Ao invés de pressionar os governos estaduais e municipais pela abertura dos estabelecimentos, na contramão da ciência e do bom senso, o certo é cobrar enfaticamente do governo federal medidas mais efetivas, para além daquelas tímidas e absolutamente insuficientes e desproporcionais até agora apresentadas.
Para se ter uma ideia, em termos comparativos e tomando por base o percentual do PIB nacional aplicado no combate à pandemia até agora, tem-se: Alemanha, 25%; Reino Unido e Espanha: 17%; EUA: 11%; Brasil: 4%.
E de onde virá o dinheiro, se supostamente o país estava quebrado e as contas públicas deterioradas? Primeiramente, o vírus está desnudando um vasto conjunto de falácias repetida e insistentemente ditas desde 2014. Em segundo lugar, desde o liberal Henrique Meirelles, passando por Bresser Pereira, até chegar em Laura Carvalho, há um consenso em torno da capacidade do governo em aumentar seu endividamento e, se preciso, emitir moeda por meio da compra de novos títulos da dívida pelo Banco Central, como estão fazendo Estados Unidos, Japão, Canadá e Reino Unido.

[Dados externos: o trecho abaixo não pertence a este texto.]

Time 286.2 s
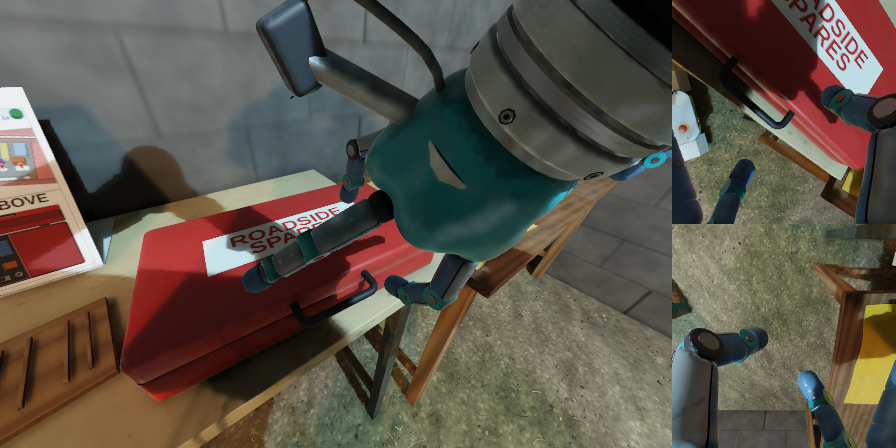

Finalizo essa reflexão transcrevendo trechos de um manifesto subscrito por um grupo de respeitadíssimos economistas, dentre os quais Monica de Bolle, Gabriel Galípolo e Luiz Gonzaga Belluzzo, publicado semana passada na Folha de São Paulo (3): “Colocar a economia acima da vida é reconhecer o fracasso da humanidade. Com a atividade econômica parada, acionar os canhões fiscais e monetários do Estado para manter as famílias em casa é a única e necessária saída. Dizer que não há fontes de recursos é faltar com a verdade. Nossas regras fiscais são autoimposições que nos protegem dos excessos em tempos normais. Apegar-se a elas em meio a uma calamidade sem precedentes equivale a mentir para a população e para os estados e municípios”.